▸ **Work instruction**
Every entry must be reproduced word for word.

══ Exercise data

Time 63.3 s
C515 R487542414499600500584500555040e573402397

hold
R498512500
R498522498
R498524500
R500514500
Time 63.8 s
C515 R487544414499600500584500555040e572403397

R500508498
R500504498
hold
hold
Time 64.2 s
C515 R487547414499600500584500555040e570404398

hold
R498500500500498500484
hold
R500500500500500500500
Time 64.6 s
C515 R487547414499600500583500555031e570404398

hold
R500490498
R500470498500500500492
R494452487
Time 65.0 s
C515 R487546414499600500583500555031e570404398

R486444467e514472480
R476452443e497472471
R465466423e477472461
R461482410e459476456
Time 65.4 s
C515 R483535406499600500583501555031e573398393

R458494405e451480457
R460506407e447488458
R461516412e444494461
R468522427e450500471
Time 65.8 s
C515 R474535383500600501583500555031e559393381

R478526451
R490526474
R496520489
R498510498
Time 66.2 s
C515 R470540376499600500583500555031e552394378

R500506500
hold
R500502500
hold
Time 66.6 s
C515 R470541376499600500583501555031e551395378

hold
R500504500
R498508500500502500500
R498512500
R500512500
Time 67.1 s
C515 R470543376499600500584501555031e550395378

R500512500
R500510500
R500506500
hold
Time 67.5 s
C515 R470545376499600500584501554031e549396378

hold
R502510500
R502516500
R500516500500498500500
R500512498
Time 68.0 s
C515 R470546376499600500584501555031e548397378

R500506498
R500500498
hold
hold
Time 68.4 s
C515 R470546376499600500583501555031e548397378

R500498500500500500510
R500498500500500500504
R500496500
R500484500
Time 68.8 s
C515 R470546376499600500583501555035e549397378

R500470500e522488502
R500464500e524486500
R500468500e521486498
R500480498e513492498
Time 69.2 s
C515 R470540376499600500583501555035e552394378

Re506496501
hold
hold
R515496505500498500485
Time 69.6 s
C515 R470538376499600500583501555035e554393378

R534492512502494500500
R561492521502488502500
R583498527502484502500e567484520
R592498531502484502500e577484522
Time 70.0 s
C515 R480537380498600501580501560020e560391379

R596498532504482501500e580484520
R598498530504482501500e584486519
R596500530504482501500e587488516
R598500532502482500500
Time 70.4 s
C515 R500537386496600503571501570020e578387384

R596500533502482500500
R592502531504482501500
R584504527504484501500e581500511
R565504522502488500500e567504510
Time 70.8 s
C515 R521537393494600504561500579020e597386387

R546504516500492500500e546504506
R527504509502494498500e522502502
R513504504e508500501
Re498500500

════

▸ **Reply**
Time 63.3 s
C515 R487542414499600500584500555040e573402397

hold
R498512500
R498522498
R498524500
R500514500
Time 63.8 s
C515 R487544414499600500584500555040e572403397

R500508498
R500504498
hold
hold
Time 64.2 s
C515 R487547414499600500584500555040e570404398

hold
R498500500500498500484
hold
R500500500500500500500
Time 64.6 s
C515 R487547414499600500583500555031e570404398

hold
R500490498
R500470498500500500492
R494452487
Time 65.0 s
C515 R487546414499600500583500555031e570404398

R486444467e514472480
R476452443e497472471
R465466423e477472461
R461482410e459476456
Time 65.4 s
C515 R483535406499600500583501555031e573398393

R458494405e451480457
R460506407e447488458
R461516412e444494461
R468522427e450500471
Time 65.8 s
C515 R474535383500600501583500555031e559393381

R478526451
R490526474
R496520489
R498510498
Time 66.2 s
C515 R470540376499600500583500555031e552394378

R500506500
hold
R500502500
hold
Time 66.6 s
C515 R470541376499600500583501555031e551395378

hold
R500504500
R498508500500502500500
R498512500
R500512500
Time 67.1 s
C515 R470543376499600500584501555031e550395378

R500512500
R500510500
R500506500
hold
Time 67.5 s
C515 R470545376499600500584501554031e549396378

hold
R502510500
R502516500
R500516500500498500500
R500512498
Time 68.0 s
C515 R470546376499600500584501555031e548397378

R500506498
R500500498
hold
hold
Time 68.4 s
C515 R470546376499600500583501555031e548397378

R500498500500500500510
R500498500500500500504
R500496500
R500484500
Time 68.8 s
C515 R470546376499600500583501555035e549397378

R500470500e522488502
R500464500e524486500
R500468500e521486498
R500480498e513492498
Time 69.2 s
C515 R470540376499600500583501555035e552394378

Re506496501
hold
hold
R515496505500498500485
Time 69.6 s
C515 R470538376499600500583501555035e554393378

R534492512502494500500
R561492521502488502500
R583498527502484502500e567484520
R592498531502484502500e577484522
Time 70.0 s
C515 R480537380498600501580501560020e560391379

R596498532504482501500e580484520
R598498530504482501500e584486519
R596500530504482501500e587488516
R598500532502482500500
Time 70.4 s
C515 R500537386496600503571501570020e578387384

R596500533502482500500
R592502531504482501500
R584504527504484501500e581500511
R565504522502488500500e567504510
Time 70.8 s
C515 R521537393494600504561500579020e597386387

R546504516500492500500e546504506
R527504509502494498500e522502502
R513504504e508500501
Re498500500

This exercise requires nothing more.